Australian Prime Minister Tony Abbott fulfilled a major campaign pledge Thursday when his government voted to repeal the country's carbon tax, provoking wailing from the political left and green groups about climate Armageddon. The smarter analysis is that Mr. Abbott proved that conviction politicians are rewarded when their ideas have economic merit—and are clearly explained—to the electorate. Republicans should take note.

Australia's conservative Liberal Party started to embrace the questionable science of man-made climate change under former Prime Minister John Howard, and the trend continued after the Liberals lost the 2007 national election. Opposition leader Malcolm Turnbull, a wealthy banker who hails from one of Sydney's toniest suburbs, had the Liberals endorse the Labor government's carbon-tax proposal. Predictably, the Liberals went nowhere in the polls.

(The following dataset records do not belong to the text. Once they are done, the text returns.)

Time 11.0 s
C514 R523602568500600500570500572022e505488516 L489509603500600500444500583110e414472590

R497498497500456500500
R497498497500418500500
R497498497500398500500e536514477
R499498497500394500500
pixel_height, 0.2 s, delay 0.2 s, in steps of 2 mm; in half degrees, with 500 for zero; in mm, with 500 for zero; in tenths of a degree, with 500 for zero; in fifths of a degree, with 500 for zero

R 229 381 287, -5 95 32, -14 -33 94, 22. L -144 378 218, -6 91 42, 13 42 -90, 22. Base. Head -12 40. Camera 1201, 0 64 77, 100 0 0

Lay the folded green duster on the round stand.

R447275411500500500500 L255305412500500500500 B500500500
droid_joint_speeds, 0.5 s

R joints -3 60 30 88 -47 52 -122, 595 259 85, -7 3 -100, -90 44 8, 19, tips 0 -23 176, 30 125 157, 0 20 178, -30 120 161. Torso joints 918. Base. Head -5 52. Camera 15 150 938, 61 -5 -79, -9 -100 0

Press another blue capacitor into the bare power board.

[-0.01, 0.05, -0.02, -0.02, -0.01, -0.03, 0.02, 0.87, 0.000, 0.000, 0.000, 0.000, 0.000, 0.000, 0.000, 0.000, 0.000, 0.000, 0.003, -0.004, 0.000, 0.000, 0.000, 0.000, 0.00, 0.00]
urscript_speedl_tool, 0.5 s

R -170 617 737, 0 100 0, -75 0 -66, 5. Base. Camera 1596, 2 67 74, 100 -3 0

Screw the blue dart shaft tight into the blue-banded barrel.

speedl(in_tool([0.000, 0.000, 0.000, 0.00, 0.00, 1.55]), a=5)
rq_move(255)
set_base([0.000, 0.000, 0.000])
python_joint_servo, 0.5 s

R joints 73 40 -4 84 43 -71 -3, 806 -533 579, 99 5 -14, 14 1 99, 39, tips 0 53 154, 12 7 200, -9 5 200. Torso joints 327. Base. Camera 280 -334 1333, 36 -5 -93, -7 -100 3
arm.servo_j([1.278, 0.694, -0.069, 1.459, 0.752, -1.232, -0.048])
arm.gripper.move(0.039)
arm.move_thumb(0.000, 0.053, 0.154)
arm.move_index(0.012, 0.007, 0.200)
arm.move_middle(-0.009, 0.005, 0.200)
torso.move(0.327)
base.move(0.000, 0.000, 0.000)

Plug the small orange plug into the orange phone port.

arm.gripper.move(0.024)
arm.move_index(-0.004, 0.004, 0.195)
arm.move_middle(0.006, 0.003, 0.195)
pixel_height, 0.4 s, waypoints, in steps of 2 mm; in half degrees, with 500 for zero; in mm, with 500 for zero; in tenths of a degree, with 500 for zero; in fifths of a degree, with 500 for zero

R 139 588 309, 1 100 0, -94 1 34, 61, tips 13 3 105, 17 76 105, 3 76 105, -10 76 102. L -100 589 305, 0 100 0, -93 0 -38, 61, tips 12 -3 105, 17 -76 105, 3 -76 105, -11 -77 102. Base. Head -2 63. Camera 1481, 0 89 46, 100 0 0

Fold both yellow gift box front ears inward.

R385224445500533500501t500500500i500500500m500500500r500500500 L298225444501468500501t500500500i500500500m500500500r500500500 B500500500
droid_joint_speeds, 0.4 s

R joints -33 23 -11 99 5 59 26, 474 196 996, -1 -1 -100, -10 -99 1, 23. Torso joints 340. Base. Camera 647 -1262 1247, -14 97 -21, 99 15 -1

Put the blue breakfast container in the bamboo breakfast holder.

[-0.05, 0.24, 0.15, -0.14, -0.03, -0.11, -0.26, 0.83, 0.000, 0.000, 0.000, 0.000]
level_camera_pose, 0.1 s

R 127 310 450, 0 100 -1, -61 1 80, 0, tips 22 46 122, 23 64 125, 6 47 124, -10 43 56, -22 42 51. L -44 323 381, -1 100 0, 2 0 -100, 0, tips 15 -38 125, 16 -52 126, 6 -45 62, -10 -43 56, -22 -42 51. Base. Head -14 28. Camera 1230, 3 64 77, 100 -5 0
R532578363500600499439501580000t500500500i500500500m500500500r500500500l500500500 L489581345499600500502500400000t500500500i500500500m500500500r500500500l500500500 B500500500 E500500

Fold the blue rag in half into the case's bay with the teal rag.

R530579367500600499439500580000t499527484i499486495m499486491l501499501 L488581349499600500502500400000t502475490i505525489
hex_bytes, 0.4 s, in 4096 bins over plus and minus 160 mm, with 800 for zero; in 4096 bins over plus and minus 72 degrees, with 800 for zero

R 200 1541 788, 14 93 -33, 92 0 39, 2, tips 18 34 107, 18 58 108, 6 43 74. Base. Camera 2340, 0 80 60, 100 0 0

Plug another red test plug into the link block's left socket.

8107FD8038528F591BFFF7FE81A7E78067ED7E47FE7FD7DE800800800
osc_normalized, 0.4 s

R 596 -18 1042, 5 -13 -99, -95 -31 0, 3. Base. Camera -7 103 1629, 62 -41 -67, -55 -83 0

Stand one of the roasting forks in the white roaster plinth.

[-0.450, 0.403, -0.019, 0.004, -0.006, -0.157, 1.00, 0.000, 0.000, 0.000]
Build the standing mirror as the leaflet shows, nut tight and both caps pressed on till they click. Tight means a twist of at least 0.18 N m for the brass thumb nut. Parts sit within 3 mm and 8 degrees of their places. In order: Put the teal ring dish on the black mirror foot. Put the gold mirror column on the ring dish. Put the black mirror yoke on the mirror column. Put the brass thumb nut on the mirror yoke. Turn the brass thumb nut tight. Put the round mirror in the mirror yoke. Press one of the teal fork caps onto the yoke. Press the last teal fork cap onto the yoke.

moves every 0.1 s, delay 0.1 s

Ordinary Aussies, as it turns out, hated the idea of having their energy prices raised so that elites in Melbourne and other urban centers could feel good about themselves. (Australians already pay some of the highest energy prices in the developed world.) Mr. Abbott understood that sentiment and challenged Mr. Turnbull in December 2010 for the party leadership—and won by a single vote. The same day, he declared the carbon tax "a great big tax to create a great big slush fund to provide politicized handouts, run by giant bureaucracy." No nuance there.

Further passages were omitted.